作为党的领袖,毛泽东非常重视对干部进行马克思主义基本理论教育,并要求他们把马克思主义基本原理和中国革命实践相结合,提高用马克思主义的基本立场、观点、方法研究解决中国革命实际问题的能力。为此目的,毛泽东亲自到陕北公学、“抗大”讲授哲学课。他的著名的哲学名篇《矛盾论》和《实践论》就是根据这个时期的讲课稿整理而成的。毛泽东准备讲课稿十分仔细认真。有一次他风趣地跟郭化若说:“我折本了”。郭不大理解,有点诧异。毛泽东笑着解释说:“我花了四夜三天的时间,才准备好了讲课提纲,讲矛盾统一法则,哪知只半天就都讲完了,岂不折本了吗?”这当然是开玩笑说的话。但毛泽东以党的领袖的身份当起了“业余教员”,又是那样地“学而不厌,诲人不倦”,这是很不容易的。
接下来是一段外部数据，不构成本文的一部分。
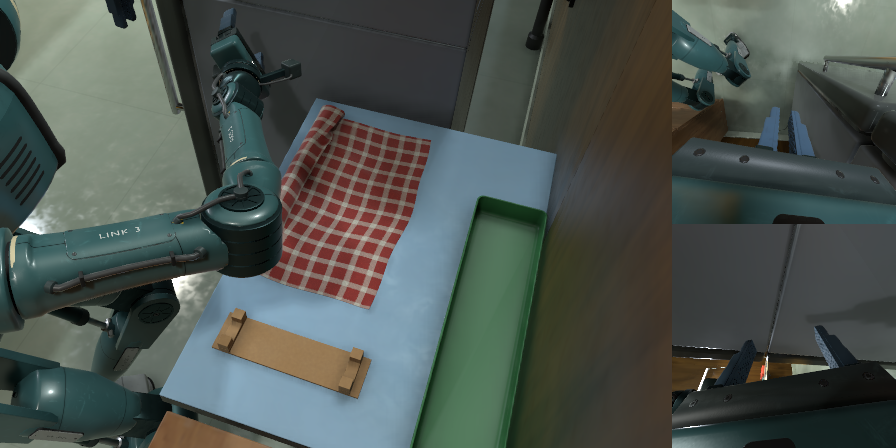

建国后,毛泽东很重视教育事业的发展和群众文化素质的提高。他领导了扫除文盲的运动。还自己出钱为身边的工作人员办起了业余学校,有时自己也手把手地做工作人员读书识字。
1954年的一天,毛泽东把叶子龙和李银桥叫去,提议为警卫战士和身边工作人员办一个业余学校。他让人买来课本、笔墨、字典、地图、作业本等,70多个人每人发一套,并以他的名义请来了五位老师。业余学校办起来了。
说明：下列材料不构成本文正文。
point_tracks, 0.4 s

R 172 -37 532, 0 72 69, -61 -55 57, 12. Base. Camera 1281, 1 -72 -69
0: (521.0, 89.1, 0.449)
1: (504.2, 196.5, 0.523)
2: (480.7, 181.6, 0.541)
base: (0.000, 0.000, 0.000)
毛泽东经常检查警卫战士的作业本。有一次,他看见卫士封耀松的作业本上,老师给了一个大大的“5”分,赞叹说:“嗯,好,又进步了”。小封很得意。可毛泽东看了一会儿,脸上的笑容消失了,“嘿”了一声说:“你们那个老师也是马大哈呀”。小封紧张起来,把眼睛凑近作业本看。他的作业本上默写白居易的《卖炭翁》,毛泽东用手指甲在其中一行的下边划道:“这句怎么念?”
“心忧炭贱愿天寒”。
“你写的是忧吗?哪里伸出来一只手?你写的是扰,扰乱的扰。怪不得炭贱卖不出价钱,有你扰乱么”。
小封脸红了,抓挠头皮窘笑。
“这句怎么念?”
“晓驾炭车碾冰辙”。
“这是辙吗?到处插手,炭还没卖就大撤退,逃跑主义,这是撤退的撤”。毛泽东抓起笔给小封改作业,“虚有5分,名不副实”。于是,小封的“5分”变成了“3分”。
因此,机关业余学校,除了五位老师以外,其实还有一位老师,就那是毛泽东。
毛泽东是教师出身,在革命战争年代又经常给学员讲课,建国后又很重视文化教育事业的发展。所以,他说他历来是当教员的,虽然是语义双关的谦虚之词,可仔细想来,又觉得不无道理。